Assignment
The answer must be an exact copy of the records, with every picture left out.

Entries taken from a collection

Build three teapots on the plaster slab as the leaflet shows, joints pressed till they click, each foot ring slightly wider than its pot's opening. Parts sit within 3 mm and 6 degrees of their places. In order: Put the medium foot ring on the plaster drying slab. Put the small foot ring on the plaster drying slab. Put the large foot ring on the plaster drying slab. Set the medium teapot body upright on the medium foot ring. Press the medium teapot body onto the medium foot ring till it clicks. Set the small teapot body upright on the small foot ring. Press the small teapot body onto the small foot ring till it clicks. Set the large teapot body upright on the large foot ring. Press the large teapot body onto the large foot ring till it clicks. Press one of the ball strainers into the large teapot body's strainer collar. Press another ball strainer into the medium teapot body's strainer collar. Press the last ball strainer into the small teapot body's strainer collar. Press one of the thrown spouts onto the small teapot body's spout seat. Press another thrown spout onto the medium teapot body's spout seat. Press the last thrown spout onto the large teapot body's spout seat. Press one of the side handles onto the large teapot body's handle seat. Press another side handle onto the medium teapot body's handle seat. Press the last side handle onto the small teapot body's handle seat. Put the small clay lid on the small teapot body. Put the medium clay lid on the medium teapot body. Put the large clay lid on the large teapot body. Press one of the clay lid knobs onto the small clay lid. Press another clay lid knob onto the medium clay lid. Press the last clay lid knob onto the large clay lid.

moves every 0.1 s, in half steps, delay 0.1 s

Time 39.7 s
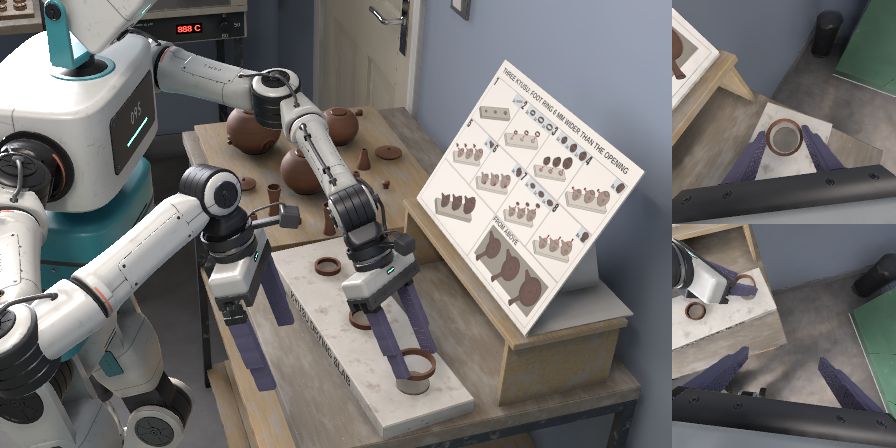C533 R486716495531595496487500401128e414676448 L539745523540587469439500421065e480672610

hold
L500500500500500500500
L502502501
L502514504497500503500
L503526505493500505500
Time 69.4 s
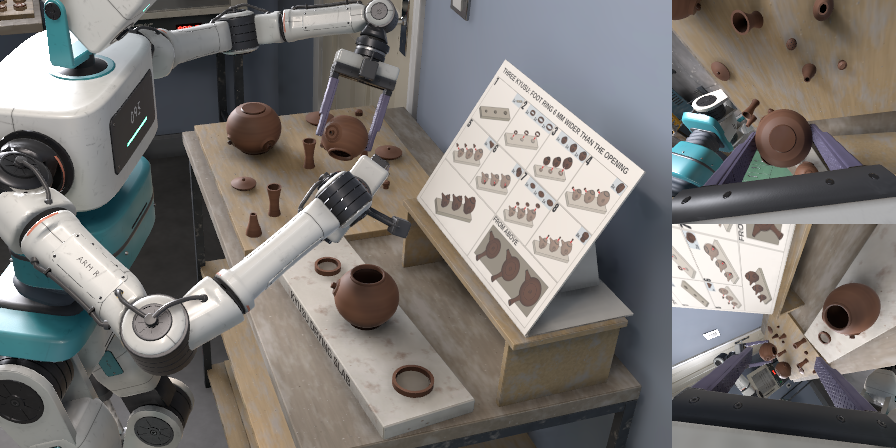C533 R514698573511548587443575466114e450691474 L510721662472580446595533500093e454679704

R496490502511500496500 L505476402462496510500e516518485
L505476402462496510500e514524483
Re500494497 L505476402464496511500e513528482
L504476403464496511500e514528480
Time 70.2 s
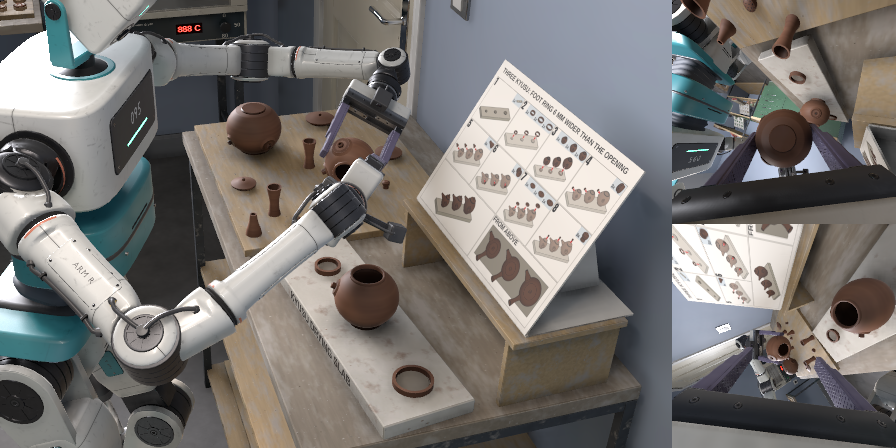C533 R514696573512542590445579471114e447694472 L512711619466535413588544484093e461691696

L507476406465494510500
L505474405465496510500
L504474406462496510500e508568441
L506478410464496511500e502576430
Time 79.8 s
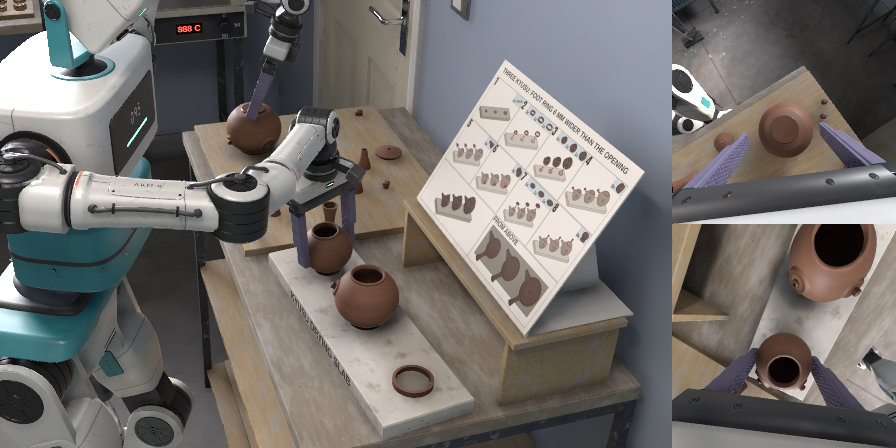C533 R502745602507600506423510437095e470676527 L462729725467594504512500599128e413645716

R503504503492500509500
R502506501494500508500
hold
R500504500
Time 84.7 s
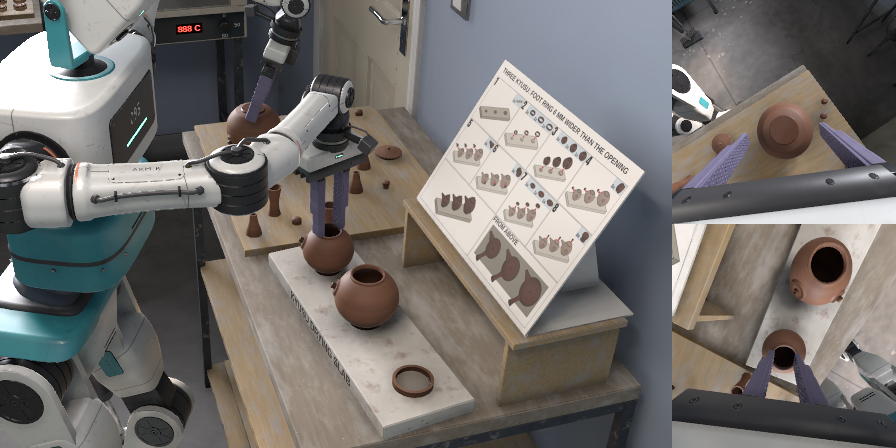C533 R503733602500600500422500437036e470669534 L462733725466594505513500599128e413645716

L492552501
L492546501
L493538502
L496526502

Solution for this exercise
Build three teapots on the plaster slab as the leaflet shows, joints pressed till they click, each foot ring slightly wider than its pot's opening. Parts sit within 3 mm and 6 degrees of their places. In order: Put the medium foot ring on the plaster drying slab. Put the small foot ring on the plaster drying slab. Put the large foot ring on the plaster drying slab. Set the medium teapot body upright on the medium foot ring. Press the medium teapot body onto the medium foot ring till it clicks. Set the small teapot body upright on the small foot ring. Press the small teapot body onto the small foot ring till it clicks. Set the large teapot body upright on the large foot ring. Press the large teapot body onto the large foot ring till it clicks. Press one of the ball strainers into the large teapot body's strainer collar. Press another ball strainer into the medium teapot body's strainer collar. Press the last ball strainer into the small teapot body's strainer collar. Press one of the thrown spouts onto the small teapot body's spout seat. Press another thrown spout onto the medium teapot body's spout seat. Press the last thrown spout onto the large teapot body's spout seat. Press one of the side handles onto the large teapot body's handle seat. Press another side handle onto the medium teapot body's handle seat. Press the last side handle onto the small teapot body's handle seat. Put the small clay lid on the small teapot body. Put the medium clay lid on the medium teapot body. Put the large clay lid on the large teapot body. Press one of the clay lid knobs onto the small clay lid. Press another clay lid knob onto the medium clay lid. Press the last clay lid knob onto the large clay lid.

moves every 0.1 s, in half steps, delay 0.1 s

Time 39.7 s
C533 R486716495531595496487500401128e414676448 L539745523540587469439500421065e480672610

hold
L500500500500500500500
L502502501
L502514504497500503500
L503526505493500505500
Time 69.4 s
C533 R514698573511548587443575466114e450691474 L510721662472580446595533500093e454679704

R496490502511500496500 L505476402462496510500e516518485
L505476402462496510500e514524483
Re500494497 L505476402464496511500e513528482
L504476403464496511500e514528480
Time 70.2 s
C533 R514696573512542590445579471114e447694472 L512711619466535413588544484093e461691696

L507476406465494510500
L505474405465496510500
L504474406462496510500e508568441
L506478410464496511500e502576430
Time 79.8 s
C533 R502745602507600506423510437095e470676527 L462729725467594504512500599128e413645716

R503504503492500509500
R502506501494500508500
hold
R500504500
Time 84.7 s
C533 R503733602500600500422500437036e470669534 L462733725466594505513500599128e413645716

L492552501
L492546501
L493538502
L496526502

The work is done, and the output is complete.